Une avocate allie son amour de la bouffe et du vin local avec celui du business. Elle a cofondé un cabinet et a acquis un restaurant de quartier en une année de temps.

Me Sabia Chicoine. Source: Facebook
Me Sabia Chicoine. Source: Facebook
Me Sabia Chicoine a une âme d’entrepreneure depuis toujours et l’a particulièrement prouvé ces derniers mois.

Elle a non seulement mis sur pied avec Me Serge Fournier, le cabinet FCA Légal dans le centre-ville de Montréal le 1er novembre dernier, mais est également devenue propriétaire du Comptoir Sainte-Cécile, un restaurant de quartier, qui est aussi une épicerie et un caviste, non loin du Marché Jean-Talon.

L’idée pour les deux associés de fonder leur propre bureau leur est venue à l’été 2022.

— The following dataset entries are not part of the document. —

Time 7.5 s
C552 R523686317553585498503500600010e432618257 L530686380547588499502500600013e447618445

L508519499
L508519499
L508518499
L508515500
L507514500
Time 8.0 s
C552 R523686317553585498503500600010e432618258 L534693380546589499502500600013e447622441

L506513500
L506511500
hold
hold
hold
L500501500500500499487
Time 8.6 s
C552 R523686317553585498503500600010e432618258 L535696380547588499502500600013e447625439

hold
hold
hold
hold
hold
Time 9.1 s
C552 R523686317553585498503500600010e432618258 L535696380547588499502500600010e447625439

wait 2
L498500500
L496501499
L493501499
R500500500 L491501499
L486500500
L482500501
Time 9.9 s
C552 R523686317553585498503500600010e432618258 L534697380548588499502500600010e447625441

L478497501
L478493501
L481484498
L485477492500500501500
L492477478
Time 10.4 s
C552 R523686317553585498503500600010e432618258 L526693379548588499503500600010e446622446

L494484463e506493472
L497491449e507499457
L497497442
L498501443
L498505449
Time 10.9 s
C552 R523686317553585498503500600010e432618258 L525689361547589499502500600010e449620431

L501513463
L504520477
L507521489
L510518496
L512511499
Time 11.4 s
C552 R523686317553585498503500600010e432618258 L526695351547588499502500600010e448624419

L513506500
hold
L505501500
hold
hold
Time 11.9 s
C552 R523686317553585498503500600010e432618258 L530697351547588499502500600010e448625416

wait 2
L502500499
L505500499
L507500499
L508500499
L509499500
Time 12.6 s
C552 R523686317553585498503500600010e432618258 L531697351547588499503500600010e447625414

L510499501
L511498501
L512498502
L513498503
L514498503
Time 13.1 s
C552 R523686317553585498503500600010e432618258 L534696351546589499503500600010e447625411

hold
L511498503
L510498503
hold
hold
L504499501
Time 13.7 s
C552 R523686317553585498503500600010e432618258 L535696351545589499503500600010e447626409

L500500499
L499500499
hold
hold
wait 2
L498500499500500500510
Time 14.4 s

Alors que Me Chicoine et Me Fournier se sont connus chez BCF, où l’avocate a commencé sa carrière il y a moins de vingt ans, ils avaient gardé contact au fil des années et réfléchissaient à leur prochaine étape de carrière.

« Rapidement on s’est dit, ‘pourquoi pas partir un bureau ensemble ?’ question d’exercer notre pratique dans un petit milieu plutôt que dans de grandes organisations », explique Me Chicoine.

Les deux cofondateurs de FCA Légal, situé dans l'édifice Sun Life, voulaient avoir le libre contrôle de la façon dont ils souhaitent exercer et servir leurs clients. Mes Chicoine et Fournier travaillent avec une adjointe et une cheffe des opérations et font surtout du litige.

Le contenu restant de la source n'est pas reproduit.